La filmografía de Terrence Malick, especialmente en sus inicios, está repleta de parejas que se enfrentan a la sociedad. El ejemplo más claro lo tenemos en Malas Tierras y Días del cielo, sus dos primeros largometrajes. No obstante, en ambos se trataba de amantes que huyen de las autoridades por cometer delitos, a diferencia de lo que ocurre en Vida oculta, una obra de madurez del director estadounidense.
Aquí nos volvemos encontrar a un hombre y una mujer, el austríaco Franz Jägerstätter y su esposa Fani, que se oponen a un gobierno, el de la Alemania de Hitler, que quería enviar al hombre a la guerra para matar a otros seres humanos, un asunto que iba en contra de sus arraigadas convicciones católicas. Los dos son castigados por su atrevimiento: ella se encuentra frente a la reprobación social y él ante una sentencia de muerte.
No obstante, quizá el gran tema sea el poder del libre albedrio, un asunto tratado por filósofos cristianos como Santo Tomás de Aquino, que el protagonista masculino ejerce al negarse a participar como soldado porque contravenía sus profundas creencias.
Frente al mundo de los hombres, aparece la belleza y la dureza de la naturaleza creada por Dios, otro asunto recurrente en el autor de La delgada línea roja. Resulta significativo a este respecto que el cineasta se recree en las bucólicas imágenes amorosas del protagonista y su mujer en el campo, pero también aquellas otras que reflejan las duras labores agrícolas y ganaderas.
Todo ello mostrado por la fotografía de Jörg Widmer, colaborador habitual de Malick, que refuerza el encanto de los paisajes y parece moverse con soltura, libertad y un increíble halo poético entre los actores. Un reparto que nunca sobreactúa ni acude a la solemnidad del viejo cine de estampita. August Diehl encarna a Franz Jägerstätter como un hombre íntegro, pero sin ninguna conciencia de esa beatitud que la Iglesia Católica le acabó otorgando, mientras que Valerie Pachner interpreta sin aspavientos a esa esposa profundamente enamorada capaz de apoyar a su esposo hasta la muerte.

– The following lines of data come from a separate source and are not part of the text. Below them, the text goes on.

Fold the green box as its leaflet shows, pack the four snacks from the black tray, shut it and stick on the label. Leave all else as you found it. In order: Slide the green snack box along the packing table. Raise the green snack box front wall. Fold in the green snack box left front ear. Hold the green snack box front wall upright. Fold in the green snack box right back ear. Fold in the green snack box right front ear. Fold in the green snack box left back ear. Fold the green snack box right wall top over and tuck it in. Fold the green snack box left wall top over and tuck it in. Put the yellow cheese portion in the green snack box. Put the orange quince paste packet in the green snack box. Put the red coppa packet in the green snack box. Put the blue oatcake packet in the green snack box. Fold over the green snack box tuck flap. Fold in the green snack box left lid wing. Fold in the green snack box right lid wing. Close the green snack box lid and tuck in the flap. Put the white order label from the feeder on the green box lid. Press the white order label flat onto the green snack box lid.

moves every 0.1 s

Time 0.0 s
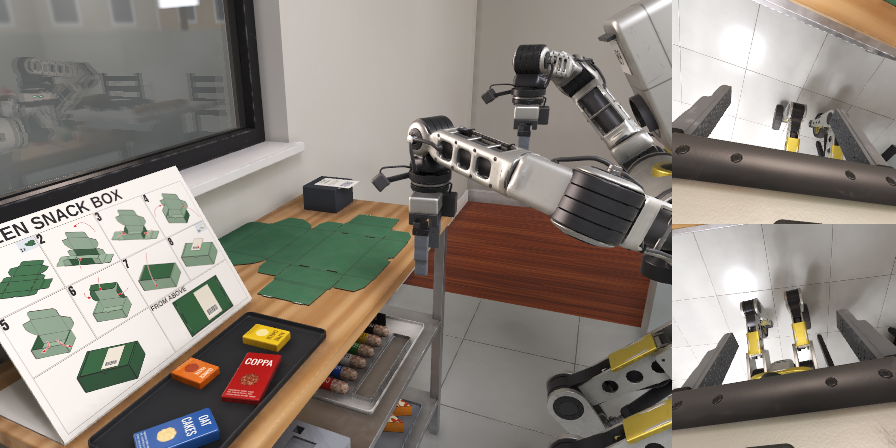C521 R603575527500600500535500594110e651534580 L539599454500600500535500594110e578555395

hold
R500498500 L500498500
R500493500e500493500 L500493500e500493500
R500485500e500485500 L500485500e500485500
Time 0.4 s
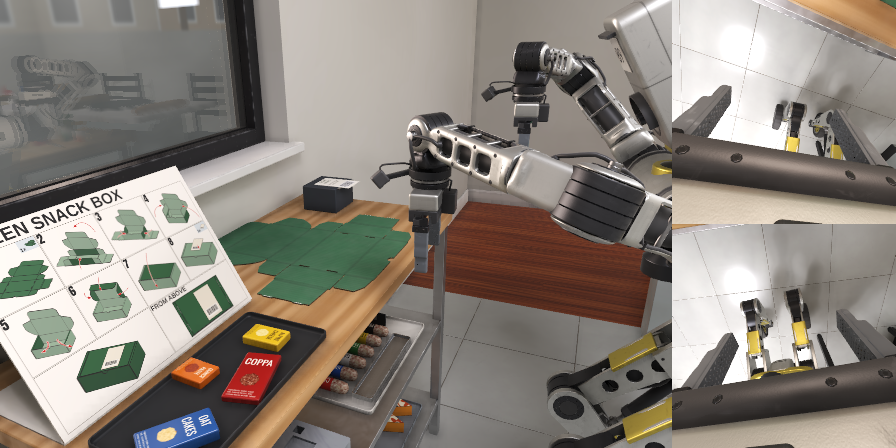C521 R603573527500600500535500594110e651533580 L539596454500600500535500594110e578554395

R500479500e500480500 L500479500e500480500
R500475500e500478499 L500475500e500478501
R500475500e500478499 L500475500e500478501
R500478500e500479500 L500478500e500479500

Quizá el gran problema de Vida oculta es una tendencia a subrayar una y otra vez los mismos aspectos. Hay una excesiva propensión a recrearse en el preciosismo visual y las reiteraciones acaban restando fuerza a una película de extraña poesía que vuelve a poner de manifiesto la inquebrantable de personalidad de un cineasta capaz de generar pasiones y odios intensos.